En effet, plusieurs cas de réactions allergiques, allant parfois jusqu’à l’anaphylaxie, ont été rapportés dans la littérature chez des personnes qui avaient consommé des huiles, notamment d’arachide et de soya [1]. On peut donc affirmer que des protéines demeurent dans certaines huiles et que le phénomène serait lié entre autres aux procédés de production et de raffinement appliqués lors de la fabrication.

Huile crue ou raffinée ?

Il existe différentes manières de produire et de raffiner une huile (voir figure 1). Selon les procédés choisis, l’huile obtenue pourrait contenir des quantités plus ou moins importantes de protéines.

Figure 1 : Procédés de production et de raffinement des huiles.

Les experts s’entendent sur le fait que l’huile crue, obtenue par pressage mécanique, est susceptible de contenir une plus grande quantité de protéines qu’une huile hautement raffinée [2]. À titre d’exemple, la quantité de protéines dans une huile crue serait de 100 à 300 µg/ml, alors que celle d’une huile raffinée serait 100 fois plus faible [3].

Les recommandations de Santé Canada

Santé Canada a publié en 2013 sa position sur les huiles hautement raffinées dérivées de sources d’allergènes alimentaires. Dans ce document, l’agence fédérale stipule :

« Il est possible que les huiles hautement raffinées soient dérivées d’une source d’allergène alimentaire prioritaire. Cependant, le degré auquel elles ont été raffinées fait en sorte que la protéine ne s’y trouve pas ou qu’elle n’y subsiste qu’en une quantité si faible qu’elle n’est pas susceptible de comporter un risque pour la santé. »
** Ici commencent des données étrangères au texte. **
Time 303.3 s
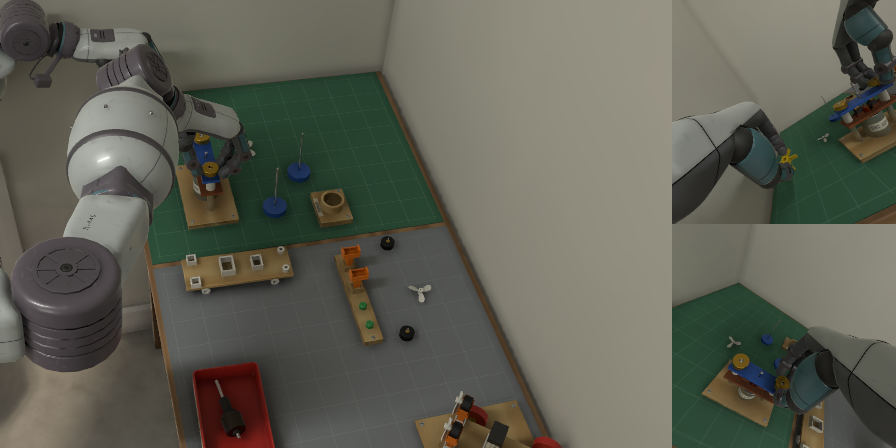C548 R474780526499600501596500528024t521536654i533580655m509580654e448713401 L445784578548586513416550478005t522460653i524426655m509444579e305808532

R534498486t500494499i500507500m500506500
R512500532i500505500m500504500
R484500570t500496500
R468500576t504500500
Parce que les huiles hautement raffinées sont considérées par Santé Canada comme étant sécuritaires pour les personnes allergiques, les exigences du règlement sur l’étiquetage amélioré des allergènes (p. ex. : la déclaration obligatoire de l’allergène sur l’étiquette du produit) ne s’appliquent pas.

Mais attention !

  • Les huiles non raffinées ou partiellement raffinées peuvent contenir des quantités plus importantes de protéines potentiellement allergènes. Par conséquent, le règlement sur l’étiquetage amélioré des allergènes s’applique et l’allergène doit être déclaré sur l’étiquette du produit. Par exemple, si l’on retrouve le terme « huile végétale » dans une liste d’ingrédients et que l’huile utilisée dans la préparation de l’aliment est non raffinée, il faudra déclarer la source de cette huile sur l’étiquette (p. ex. : l’arachide pour l’huile d’arachide).
  • Pour l’huile d’arachide, qu’elle soit raffinée ou non, la source (arachide) doit en tout temps être déclarée sur l’étiquette.
  • L’huile de sésame est très peu ou pas du tout raffinée, car les processus de raffinement en modifient le goût. Ainsi, l’huile de sésame pourrait contenir une plus grande quantité de protéines qu’une huile hautement raffinée. Dans ce cas, la source (sésame) doit aussi être déclarée sur l’étiquette.
  • Les personnes allergiques à la moutarde devraient éviter de consommer de l’huile de colza (ou de canola/colza) pressée à froid, puisque cette dernière pourrait contenir des quantités variables de protéines provenant de certaines variétés de graines de moutarde. Notez cependant que la consommation d’huile de colza hautement raffinée ne présenterait pas de risque pour la personne allergique à la moutarde [4].

Comme vous pouvez le constater, la prudence est toujours de mise lorsqu’il est question d’allergies alimentaires, même pour le choix des huiles ! Si vous vivez avec des allergies alimentaires, privilégiez les huiles hautement raffinées aux huiles partiellement ou non raffinées. Et, dans le doute, n’hésitez pas à contacter le fabricant.

Par Katia Vermette, rédactrice agréée

[1] Teuber, S., Brown, R. et Haapanen, L. (1997). Allergenicity of gourmet nut oils processed by different methods. Journal of Allergy and Clinical Immunology, 99(4):502-507.

[2] Crevel, R., Kerkhoff, M. et Koning, M. (2000). Allergenicity of refined vegetable oils. Food and Chemical Toxicology, 38:385-393.

[3] Olszewski, A. et coll. (1998). Isolation and characterization of proteic allergens in refined peanut oil. Clinical and Experimental Allergy, 28:850-859.